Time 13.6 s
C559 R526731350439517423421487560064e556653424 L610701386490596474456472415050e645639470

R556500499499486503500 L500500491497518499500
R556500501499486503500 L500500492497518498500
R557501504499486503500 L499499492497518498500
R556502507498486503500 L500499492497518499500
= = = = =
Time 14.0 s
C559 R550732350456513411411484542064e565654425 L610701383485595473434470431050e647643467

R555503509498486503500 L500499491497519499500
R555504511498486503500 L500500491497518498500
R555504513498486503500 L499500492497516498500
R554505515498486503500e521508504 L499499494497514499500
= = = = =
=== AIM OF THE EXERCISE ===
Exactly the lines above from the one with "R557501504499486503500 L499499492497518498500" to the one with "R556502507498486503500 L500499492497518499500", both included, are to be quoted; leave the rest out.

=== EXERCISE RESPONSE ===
R557501504499486503500 L499499492497518498500
R556502507498486503500 L500499492497518499500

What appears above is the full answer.